🤖 AI Summary
This work addresses the challenge in reachability control where reinforcement learning often underperforms in low-probability yet safe states due to misalignment between safe-set coverage objectives and policy optimization, compounded by unknown feasibility of initial conditions. To overcome this, the paper proposes Feasibility-Guided Exploration (FGE), a novel framework that unifies feasible initial condition identification with robust safe policy learning for the first time. FGE simultaneously discovers the feasible region and maximizes safe coverage in avoidance tasks under parameter uncertainty. By integrating deep reinforcement learning, robust optimization, and directed exploration, FGE operates effectively in high-dimensional environments—such as MuJoCo and Kinetix—and supports pixel-based observations.
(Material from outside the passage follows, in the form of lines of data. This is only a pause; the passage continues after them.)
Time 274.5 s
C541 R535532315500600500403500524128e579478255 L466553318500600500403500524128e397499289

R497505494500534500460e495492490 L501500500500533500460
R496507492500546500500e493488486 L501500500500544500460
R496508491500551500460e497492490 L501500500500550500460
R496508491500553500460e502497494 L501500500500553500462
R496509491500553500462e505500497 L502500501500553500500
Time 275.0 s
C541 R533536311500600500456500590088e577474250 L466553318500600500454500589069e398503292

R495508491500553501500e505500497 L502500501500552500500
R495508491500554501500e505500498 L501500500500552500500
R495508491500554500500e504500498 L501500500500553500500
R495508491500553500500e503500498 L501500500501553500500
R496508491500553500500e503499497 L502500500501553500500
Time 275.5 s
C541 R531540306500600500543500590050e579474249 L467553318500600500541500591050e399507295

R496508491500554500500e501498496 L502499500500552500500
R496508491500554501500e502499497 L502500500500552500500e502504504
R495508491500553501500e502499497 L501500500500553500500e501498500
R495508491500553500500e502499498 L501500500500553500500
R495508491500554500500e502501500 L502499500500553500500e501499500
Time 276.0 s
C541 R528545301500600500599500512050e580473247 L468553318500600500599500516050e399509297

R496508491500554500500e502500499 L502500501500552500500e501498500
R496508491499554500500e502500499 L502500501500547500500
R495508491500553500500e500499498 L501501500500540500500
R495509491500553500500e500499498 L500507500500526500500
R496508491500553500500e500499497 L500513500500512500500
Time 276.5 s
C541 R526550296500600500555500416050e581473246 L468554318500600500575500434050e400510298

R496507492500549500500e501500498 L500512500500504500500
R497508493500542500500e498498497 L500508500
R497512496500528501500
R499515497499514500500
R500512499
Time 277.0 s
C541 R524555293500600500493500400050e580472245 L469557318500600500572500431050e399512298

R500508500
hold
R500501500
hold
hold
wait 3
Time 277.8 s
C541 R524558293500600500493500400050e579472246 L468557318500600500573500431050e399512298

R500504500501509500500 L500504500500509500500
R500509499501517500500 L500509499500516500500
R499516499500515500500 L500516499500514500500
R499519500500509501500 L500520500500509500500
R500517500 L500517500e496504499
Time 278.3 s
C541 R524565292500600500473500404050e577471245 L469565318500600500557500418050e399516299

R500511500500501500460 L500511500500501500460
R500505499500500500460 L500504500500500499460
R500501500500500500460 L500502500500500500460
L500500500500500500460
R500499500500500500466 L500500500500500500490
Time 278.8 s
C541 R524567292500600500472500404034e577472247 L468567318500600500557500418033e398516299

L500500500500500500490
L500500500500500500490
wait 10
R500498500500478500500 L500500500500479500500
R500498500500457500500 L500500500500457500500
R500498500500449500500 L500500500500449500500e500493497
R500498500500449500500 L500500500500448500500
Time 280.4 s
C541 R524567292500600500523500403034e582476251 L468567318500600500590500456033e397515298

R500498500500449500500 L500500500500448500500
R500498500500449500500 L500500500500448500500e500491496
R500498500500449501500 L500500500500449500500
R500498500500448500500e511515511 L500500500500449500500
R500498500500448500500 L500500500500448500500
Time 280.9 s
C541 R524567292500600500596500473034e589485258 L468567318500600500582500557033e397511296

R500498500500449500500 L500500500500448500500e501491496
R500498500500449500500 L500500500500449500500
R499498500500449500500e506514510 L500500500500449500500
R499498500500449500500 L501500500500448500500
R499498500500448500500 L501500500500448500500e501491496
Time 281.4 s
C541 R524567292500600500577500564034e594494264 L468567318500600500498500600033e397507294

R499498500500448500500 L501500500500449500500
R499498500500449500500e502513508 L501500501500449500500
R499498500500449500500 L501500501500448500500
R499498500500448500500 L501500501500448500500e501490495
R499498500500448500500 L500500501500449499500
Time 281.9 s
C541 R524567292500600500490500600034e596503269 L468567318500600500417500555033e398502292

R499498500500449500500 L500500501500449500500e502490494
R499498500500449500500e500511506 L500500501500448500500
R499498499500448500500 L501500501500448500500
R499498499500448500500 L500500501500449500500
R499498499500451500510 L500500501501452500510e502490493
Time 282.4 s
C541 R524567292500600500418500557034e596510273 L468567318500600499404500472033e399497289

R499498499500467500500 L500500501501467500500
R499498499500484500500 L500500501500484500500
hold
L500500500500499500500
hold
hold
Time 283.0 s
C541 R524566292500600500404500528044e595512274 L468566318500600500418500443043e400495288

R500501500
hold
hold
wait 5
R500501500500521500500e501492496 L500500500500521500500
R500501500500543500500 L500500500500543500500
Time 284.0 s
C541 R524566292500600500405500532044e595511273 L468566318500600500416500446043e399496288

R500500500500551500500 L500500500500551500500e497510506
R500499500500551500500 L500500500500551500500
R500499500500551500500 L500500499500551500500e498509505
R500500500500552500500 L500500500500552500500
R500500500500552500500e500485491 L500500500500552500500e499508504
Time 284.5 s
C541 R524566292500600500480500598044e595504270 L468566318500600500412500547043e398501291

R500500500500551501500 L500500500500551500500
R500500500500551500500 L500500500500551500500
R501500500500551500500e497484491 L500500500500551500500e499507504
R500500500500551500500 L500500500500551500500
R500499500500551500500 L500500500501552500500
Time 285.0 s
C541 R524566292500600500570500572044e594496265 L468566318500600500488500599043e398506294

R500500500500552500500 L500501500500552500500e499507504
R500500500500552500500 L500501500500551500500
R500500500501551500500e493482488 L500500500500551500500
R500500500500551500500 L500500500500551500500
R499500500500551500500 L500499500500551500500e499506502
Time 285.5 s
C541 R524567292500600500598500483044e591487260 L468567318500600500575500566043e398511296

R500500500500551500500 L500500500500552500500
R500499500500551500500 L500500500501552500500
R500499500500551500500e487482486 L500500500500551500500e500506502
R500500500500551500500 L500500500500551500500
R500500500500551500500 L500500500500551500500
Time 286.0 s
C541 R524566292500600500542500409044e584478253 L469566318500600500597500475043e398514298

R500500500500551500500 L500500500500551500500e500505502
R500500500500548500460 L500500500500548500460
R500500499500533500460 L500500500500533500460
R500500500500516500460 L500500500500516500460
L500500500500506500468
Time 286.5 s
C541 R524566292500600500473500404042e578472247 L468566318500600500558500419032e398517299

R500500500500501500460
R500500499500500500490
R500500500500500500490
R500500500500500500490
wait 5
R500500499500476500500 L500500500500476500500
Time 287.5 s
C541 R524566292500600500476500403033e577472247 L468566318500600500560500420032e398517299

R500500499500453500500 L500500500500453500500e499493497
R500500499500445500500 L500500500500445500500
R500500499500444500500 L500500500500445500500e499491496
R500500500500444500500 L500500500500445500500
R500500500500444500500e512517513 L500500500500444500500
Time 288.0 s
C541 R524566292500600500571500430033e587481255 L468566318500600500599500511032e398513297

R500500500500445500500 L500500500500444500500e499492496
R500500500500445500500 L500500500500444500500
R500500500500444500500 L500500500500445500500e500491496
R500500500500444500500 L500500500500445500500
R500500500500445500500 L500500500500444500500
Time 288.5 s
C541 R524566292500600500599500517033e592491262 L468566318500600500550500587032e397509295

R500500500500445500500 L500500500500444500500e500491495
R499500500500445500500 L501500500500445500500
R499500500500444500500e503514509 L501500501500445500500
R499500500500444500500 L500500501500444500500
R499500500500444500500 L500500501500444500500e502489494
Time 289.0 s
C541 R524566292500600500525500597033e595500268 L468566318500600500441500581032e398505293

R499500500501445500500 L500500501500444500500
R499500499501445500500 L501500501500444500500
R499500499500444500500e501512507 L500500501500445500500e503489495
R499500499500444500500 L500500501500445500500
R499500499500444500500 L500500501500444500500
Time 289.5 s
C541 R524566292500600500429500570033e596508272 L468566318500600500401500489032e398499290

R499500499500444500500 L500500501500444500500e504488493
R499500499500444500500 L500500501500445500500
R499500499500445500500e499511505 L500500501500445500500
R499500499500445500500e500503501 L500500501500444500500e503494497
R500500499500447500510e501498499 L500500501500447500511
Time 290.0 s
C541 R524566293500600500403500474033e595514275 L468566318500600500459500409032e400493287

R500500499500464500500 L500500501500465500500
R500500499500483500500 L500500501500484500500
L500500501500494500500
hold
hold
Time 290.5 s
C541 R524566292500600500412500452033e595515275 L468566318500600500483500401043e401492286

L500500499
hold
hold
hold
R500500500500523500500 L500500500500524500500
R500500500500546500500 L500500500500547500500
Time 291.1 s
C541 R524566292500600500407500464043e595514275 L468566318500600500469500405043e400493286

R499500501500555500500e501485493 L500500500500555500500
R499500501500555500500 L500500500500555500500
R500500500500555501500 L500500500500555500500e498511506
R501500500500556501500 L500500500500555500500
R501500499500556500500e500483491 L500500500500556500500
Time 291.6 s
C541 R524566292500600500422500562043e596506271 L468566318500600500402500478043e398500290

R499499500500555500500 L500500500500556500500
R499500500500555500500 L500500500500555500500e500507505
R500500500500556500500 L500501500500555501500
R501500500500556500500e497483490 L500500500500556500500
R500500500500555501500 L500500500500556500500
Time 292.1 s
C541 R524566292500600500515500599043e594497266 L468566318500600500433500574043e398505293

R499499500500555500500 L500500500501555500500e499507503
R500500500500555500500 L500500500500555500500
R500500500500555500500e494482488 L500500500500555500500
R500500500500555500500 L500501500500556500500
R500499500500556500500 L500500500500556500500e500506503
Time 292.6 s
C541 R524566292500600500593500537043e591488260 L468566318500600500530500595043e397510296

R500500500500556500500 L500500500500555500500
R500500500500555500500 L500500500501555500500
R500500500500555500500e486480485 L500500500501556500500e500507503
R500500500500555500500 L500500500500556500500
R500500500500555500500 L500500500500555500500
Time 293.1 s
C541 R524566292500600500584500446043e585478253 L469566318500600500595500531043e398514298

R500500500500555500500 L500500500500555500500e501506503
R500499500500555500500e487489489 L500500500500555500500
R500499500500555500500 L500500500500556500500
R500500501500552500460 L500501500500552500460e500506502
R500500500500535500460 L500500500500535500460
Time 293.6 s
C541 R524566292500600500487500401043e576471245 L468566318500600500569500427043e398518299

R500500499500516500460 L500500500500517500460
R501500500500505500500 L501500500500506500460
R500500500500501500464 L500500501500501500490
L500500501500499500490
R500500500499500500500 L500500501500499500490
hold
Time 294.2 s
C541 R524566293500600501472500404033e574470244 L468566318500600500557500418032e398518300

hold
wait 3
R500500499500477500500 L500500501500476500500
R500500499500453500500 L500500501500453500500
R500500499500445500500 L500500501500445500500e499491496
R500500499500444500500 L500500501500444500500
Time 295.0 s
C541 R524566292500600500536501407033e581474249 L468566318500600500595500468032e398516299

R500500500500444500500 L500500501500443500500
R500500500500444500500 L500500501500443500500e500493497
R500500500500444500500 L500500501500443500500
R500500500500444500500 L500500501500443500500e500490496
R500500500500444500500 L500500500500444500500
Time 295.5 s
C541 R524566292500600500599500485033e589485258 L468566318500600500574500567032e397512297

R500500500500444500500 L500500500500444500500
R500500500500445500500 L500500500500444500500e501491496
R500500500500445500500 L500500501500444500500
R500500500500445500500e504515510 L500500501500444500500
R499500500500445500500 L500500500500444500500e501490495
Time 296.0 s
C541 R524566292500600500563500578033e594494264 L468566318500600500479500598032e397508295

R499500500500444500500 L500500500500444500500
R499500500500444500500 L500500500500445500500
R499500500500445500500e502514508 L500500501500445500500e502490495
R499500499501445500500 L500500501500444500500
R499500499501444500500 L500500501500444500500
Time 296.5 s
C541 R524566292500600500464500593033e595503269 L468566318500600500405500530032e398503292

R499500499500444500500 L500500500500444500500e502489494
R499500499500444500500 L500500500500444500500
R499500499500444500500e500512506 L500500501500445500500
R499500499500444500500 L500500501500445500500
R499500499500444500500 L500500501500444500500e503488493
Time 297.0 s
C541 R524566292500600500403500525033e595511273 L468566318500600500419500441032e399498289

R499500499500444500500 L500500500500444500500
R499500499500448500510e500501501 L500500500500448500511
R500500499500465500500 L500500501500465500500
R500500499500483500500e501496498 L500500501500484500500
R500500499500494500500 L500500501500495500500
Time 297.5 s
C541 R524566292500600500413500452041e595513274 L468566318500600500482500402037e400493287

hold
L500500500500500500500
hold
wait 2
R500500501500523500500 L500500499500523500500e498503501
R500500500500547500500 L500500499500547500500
Experiments demonstrate that, under challenging initial conditions, FGE improves safe state coverage by over 50% compared to the current state-of-the-art methods.
📝 Abstract
Recent advances in deep reinforcement learning (RL) have achieved strong results on high-dimensional control tasks, but applying RL to reachability problems raises a fundamental mismatch: reachability seeks to maximize the set of states from which a system remains safe indefinitely, while RL optimizes expected returns over a user-specified distribution. This mismatch can result in policies that perform poorly on low-probability states that are still within the safe set. A natural alternative is to frame the problem as a robust optimization over a set of initial conditions that specify the initial state, dynamics and safe set, but whether this problem has a solution depends on the feasibility of the specified set, which is unknown a priori. We propose Feasibility-Guided Exploration (FGE), a method that simultaneously identifies a subset of feasible initial conditions under which a safe policy exists, and learns a policy to solve the reachability problem over this set of initial conditions. Empirical results demonstrate that FGE learns policies with over 50% more coverage than the best existing method for challenging initial conditions across tasks in the MuJoCo simulator and the Kinetix simulator with pixel observations.